State’s top court hears arguments for scrapping $31B building plan
BY DAVE MCKINNEY Sun-Times Springfield Bureau Chief dmckinney@suntimes.com May 17, 2011 6:10PM
Updated: August 31, 2011 12:37AM
SPRINGFIELD — Did the Illinois General Assembly violate the Constitution in passing a $31 billion construction program in 2009 that authorized video poker and raised liquor taxes and other fees?
Or, did Gov. Quinn and the bi-partisan coalition that crafted the state’s largest bricks-and-mortar program act properly?
Attorney General Lisa Madigan’s office and a lawyer representing Chicago Blackhawks owner Rocky Wirtz and his family’s liquor distributorship, Wirtz Beverage Illinois LLC, debated those points before the Illinois Supreme Court Tuesday in a closely-watched case.
In a stunning blow to Quinn, Wirtz persuaded a three-member appeals panel to rule in February that the 2009 capital construction program was written too broadly and violated the single-subject clause of the state Constitution. That clause says a bill can only deal with one specific issue, not a multitude of them.
When it passed, the legislative package at issue was described as legislation dealing with “revenue.” Yet, it contained a requirement that the University of Illinois conduct a study on the effect on families that purchase lottery tickets. The link to “revenue” was questioned by the appeals court.

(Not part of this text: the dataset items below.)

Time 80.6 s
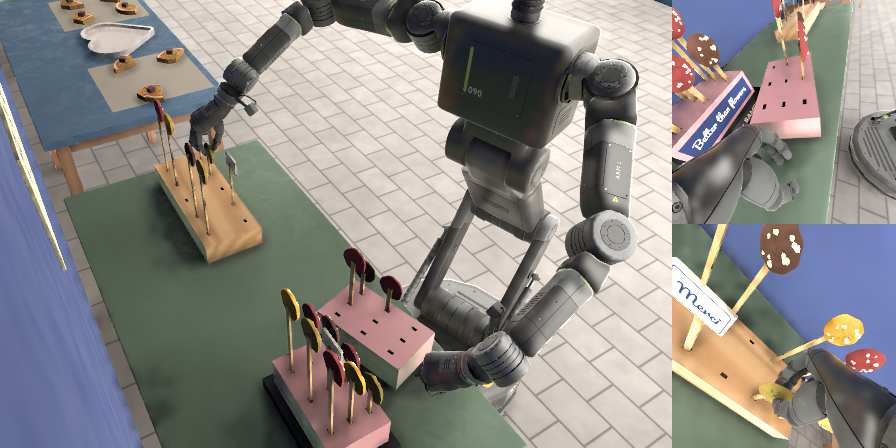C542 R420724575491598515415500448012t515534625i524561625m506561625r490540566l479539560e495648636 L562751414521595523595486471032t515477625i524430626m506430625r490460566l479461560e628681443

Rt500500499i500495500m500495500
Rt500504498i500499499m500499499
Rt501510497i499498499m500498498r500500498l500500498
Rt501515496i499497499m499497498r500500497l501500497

“Chicago architect Dan Burnham famously once said, ‘Make no little plans.’ The plaintiff’s approach to the single-subject clause appears to be the opposite, that the General Assembly can only make little plans,” Madigan lawyer Richard Huszagh told the court’s seven justices.
Wirtz lawyer Sam Vinson urged the court to keep the appeals court ruling intact, arguing the Legislature engaged in “logrolling in the worst possible way” in putting the package together.
“In this package of bills, for the first time, the Legislature tied together several bills and said each bill does not take effect unless the other bills take effect,” he said. “So the substantive bills imposing the tax do not take effect unless the appropriations bill takes effect.
“We believe what that does is that it means every legislator who has a project in the appropriations bill or who has something in the revenue bill, if he cares about that, he’s compelled to vote for both bills, all the projects and all the revenue increases. We don’t think that’s the way things should be done. That’s not a single subject,” Vinson said.
The Wirtz lawyer also argued that “vastly disproportionate” tax hikes for beer, wine and liquor – the increase for beer amounted to 4.6 cents per gallon, for example, while the tax on spirits like those marketed by Wirtz jumped by $4.05 per gallon — were unconstitutional.
Rocky Wirtz is an investor in the Sun-Times Media Group.
During the arguments, several justices asked the lawyers questions, including Chief Justice Thomas Kilbride and Justice Anne Burke who pressed how the lottery study related to the state construction program.
Huszagh said the lottery study had a “thematic” relationship to the construction program because of the Legislature’s desire to “try to make sure … the operations of the lottery don’t have a deleterious effect on Illinois families.”
The court did not make a decision Tuesday, leaving lawmakers at the Capitol without a clear sense as to whether they might have to re-enact the statewide construction program before a scheduled end-of-month adjournment.